Borrowers who default on student loans are seeing their credit scores plummet dramatically after just 90 days of missed payments, according to an Associated Press report. When accounts are reported as delinquent to major credit bureaus, the damage to credit scores can be nearly as severe as filing for personal bankruptcy.

These lower credit scores create substantial financial hurdles, making it more difficult and expensive to secure auto loans, mortgages, credit cards, and even auto insurance. The timing couldn't be worse, as many consumers already face financial strain from high inflation, rising interest rates, and widespread layoffs. Data from the Federal Reserve Bank of New York reveals that as of Q1 2025, approximately 2.2 million student loan borrowers experienced credit score drops of about 100 points, with an additional 1 million seeing declines exceeding 150 points.

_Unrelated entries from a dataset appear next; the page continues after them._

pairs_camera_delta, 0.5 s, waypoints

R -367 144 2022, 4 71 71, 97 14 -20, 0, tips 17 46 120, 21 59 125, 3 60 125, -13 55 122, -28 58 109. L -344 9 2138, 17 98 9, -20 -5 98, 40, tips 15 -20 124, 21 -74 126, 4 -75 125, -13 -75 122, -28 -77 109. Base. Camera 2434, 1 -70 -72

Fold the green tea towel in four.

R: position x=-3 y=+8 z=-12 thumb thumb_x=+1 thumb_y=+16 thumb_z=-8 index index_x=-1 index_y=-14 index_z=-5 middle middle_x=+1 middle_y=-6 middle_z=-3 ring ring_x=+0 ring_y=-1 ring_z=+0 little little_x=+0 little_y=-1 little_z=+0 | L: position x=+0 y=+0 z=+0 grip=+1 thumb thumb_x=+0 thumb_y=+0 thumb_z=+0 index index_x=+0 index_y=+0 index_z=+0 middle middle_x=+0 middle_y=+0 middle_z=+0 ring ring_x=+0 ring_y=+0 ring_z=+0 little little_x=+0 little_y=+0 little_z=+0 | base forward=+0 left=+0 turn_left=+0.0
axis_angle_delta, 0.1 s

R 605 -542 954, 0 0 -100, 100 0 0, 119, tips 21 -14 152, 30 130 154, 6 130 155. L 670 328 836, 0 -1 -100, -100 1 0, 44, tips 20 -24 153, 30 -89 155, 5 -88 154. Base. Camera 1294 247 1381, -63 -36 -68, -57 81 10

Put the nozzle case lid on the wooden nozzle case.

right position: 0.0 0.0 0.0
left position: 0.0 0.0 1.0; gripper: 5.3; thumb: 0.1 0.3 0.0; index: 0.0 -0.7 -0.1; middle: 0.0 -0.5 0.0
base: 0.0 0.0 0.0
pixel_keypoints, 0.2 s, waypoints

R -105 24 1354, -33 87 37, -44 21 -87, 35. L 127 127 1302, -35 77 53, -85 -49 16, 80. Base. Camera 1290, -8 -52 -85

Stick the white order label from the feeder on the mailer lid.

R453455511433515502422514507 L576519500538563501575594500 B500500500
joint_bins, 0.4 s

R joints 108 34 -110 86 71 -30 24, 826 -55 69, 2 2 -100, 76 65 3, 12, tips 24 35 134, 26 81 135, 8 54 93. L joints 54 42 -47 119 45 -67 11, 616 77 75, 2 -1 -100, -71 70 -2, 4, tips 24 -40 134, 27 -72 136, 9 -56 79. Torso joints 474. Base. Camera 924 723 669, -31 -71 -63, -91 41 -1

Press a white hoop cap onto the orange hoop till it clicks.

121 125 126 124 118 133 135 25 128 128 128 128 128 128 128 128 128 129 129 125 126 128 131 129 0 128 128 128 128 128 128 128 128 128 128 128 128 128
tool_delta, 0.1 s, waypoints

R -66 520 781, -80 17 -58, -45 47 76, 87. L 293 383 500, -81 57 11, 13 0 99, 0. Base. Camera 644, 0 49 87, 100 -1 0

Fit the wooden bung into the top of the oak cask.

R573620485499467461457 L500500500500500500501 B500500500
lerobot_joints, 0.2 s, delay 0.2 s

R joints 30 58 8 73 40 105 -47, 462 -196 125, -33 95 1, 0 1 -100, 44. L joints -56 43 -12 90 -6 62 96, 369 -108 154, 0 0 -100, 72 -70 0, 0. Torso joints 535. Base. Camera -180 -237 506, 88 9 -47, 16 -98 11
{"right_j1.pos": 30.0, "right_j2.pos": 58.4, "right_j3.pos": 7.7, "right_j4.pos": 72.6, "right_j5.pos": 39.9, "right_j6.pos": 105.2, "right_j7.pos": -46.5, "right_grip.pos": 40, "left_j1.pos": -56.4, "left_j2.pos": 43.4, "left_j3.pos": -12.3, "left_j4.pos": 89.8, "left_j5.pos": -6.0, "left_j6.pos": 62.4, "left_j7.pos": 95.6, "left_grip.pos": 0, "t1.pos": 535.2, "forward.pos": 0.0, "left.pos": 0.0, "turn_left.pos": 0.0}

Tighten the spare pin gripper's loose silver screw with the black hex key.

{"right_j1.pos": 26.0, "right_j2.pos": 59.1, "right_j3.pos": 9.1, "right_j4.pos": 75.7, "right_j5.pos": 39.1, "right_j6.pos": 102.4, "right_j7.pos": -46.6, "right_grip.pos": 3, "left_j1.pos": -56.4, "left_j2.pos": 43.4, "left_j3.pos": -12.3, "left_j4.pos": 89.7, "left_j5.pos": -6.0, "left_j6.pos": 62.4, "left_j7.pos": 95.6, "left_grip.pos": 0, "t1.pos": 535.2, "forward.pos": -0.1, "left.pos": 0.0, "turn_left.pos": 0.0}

Such significant decreases could render credit card interest rates unaffordable and potentially derail rental applications.

The U.S. Department of Education had suspended federal student loan repayments since March 2020 at the pandemic's onset. While the Biden administration extended this pause through October 2024, the previous administration reinstated collection efforts last month — including wage garnishments and tax refund seizures — to recover outstanding debts. New York Fed data shows that by March 2025, one-quarter of student loan borrowers were more than 90 days delinquent.

Credit scores serve as a crucial metric for lenders, landlords, credit card issuers, employers, and utility companies to assess repayment risk. Higher scores typically secure better interest rates and loan terms, while lower scores create substantial borrowing barriers.

The Education Department states that borrowers should receive billing notices three weeks before payments come due, yet many report receiving no such notifications. Consumer advocates blame excessive call wait times and department staffing cuts for service delays. "The full impact of resumed collections will unfold over coming months," warns credit risk expert Kevin King, noting that years of government relief programs have left many borrowers confused about their obligations.

King predicts student loan payments will climb consumers' "payment hierarchy" as enforcement intensifies. Previously, with limited collection efforts, many borrowers deprioritized these payments. Now, aggressive measures like wage garnishments and tax refund intercepts are forcing repayment. New York Fed research also reveals borrowers over 40 are most likely to default on student loans, highlighting particular financial stress within this demographic.

The resumption of collections promises lasting consequences for borrowers' credit histories, potentially affecting daily financial activities and overall quality of life. Beyond individual hardship, this policy shift may reshape credit decisions throughout the broader economy.